We use the 12-month Standardized Precipitation-Evapotranspiration Index (SPEI) drought index to model water levels in rivers and/or reservoirs; however, it may not accurately reflect water availability in these water bodies. Twelve-month SPEI drought index uses meteorological data, including precipitation, temperature, and evapotranspiration to approximate changes in streamflow, a hydrological variable. The correlation between SPEI and streamflow is generally very high, but can vary in different river basins43. In addition, we calculate 12-month SPEI using outputs from seven CMIP5 climate models. The grid resolution of these models can be as large as 2.0225° by 2.5°, or about 224 km by 278 km at the equator44. We may not simulate precise local conditions using coarse resolutions.

Indirect impacts, e.g., grid and fuel storage and transportation exposure to wildfire, cold snaps, and floods, and disruptions to fuel transportation and staff commuting due to floods and other factors are not accounted for. The indirect impact can be severe and sometimes detrimental to power-generating assets45. Impact on electricity demand was not studied either. Due to limitations on the necessary data needed for conducting indirect impact assessment at a global scale, we decided to focus on assessing direct impact.

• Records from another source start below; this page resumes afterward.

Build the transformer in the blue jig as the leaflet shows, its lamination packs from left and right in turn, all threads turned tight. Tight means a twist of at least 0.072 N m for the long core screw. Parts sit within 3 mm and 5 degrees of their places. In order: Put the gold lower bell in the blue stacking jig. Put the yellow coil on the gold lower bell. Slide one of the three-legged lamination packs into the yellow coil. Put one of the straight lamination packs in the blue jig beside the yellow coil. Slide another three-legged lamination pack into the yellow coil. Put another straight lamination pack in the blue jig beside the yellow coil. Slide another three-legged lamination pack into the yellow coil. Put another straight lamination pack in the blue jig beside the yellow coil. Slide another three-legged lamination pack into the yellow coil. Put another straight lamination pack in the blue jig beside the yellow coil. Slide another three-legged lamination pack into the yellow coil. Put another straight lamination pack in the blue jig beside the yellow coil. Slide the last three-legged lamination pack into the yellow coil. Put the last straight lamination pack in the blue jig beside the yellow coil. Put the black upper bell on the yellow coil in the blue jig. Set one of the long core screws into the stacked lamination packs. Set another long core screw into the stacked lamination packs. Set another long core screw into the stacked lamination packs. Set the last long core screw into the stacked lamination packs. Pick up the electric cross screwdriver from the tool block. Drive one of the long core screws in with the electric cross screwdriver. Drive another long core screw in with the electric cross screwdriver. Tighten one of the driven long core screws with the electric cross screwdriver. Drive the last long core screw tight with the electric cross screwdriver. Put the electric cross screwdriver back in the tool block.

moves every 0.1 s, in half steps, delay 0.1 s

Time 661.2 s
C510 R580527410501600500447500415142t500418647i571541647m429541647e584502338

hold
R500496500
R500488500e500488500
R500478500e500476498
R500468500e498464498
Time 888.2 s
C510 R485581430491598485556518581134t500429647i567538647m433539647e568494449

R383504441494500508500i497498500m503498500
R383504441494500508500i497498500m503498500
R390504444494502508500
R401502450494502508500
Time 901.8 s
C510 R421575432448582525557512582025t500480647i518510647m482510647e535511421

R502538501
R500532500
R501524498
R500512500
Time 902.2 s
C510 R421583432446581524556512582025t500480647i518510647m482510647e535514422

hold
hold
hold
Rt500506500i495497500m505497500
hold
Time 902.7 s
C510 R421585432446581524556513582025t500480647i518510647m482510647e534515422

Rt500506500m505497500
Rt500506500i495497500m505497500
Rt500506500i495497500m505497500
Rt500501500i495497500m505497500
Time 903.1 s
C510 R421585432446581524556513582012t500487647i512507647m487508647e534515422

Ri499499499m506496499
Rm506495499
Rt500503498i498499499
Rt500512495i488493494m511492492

Spatial and temporal correlations between hazards as well as grid effects on power-generation volatility are not explicitly included in our modeling efforts. Climate-related physical hazards are correlated both spatially and temporally. Power plants in a large geographical area could be exposed to multiple hazards and lose generation capacity simultaneously. We analyze impacts from these hazards individually but these impacts could aggregate and result in larger generation loss. There is also a systemic risk if all power plants in a large area lose power, a scenario we do not analyze in this paper.

Although we collect and use hazard- and technology-specific vulnerability factors to determine how hazards affect power plant generation, the vulnerability of one power plant could be different from another power plant even if they are using the same technology. For example, we use the same water temperature threshold for thermal power plants using wet-cooled power plants, but these power plants could be designed or optimized to operate at different tower dimensions, water consumption rates, exit air temperature, etc.46,47. The design and optimization differences could result in varying vulnerabilities to hazards.

2030 is selected as the assessment horizon for our study based on consultations with EBRD, as ten years into the future is the most relevant timeframe for the bank in terms of internal strategy-making and external communications with its clients for practical reasons. However, there are benefits of extending the horizon beyond 2030. For example, portfolio-level physical climate risks could really increase exponentially in decades after 2030 under high emission scenarios, as effects of climate change scenarios on hazard severity start to kick in around 2030. The climate and water projection data we used in our method allow for extending horizons to 2100.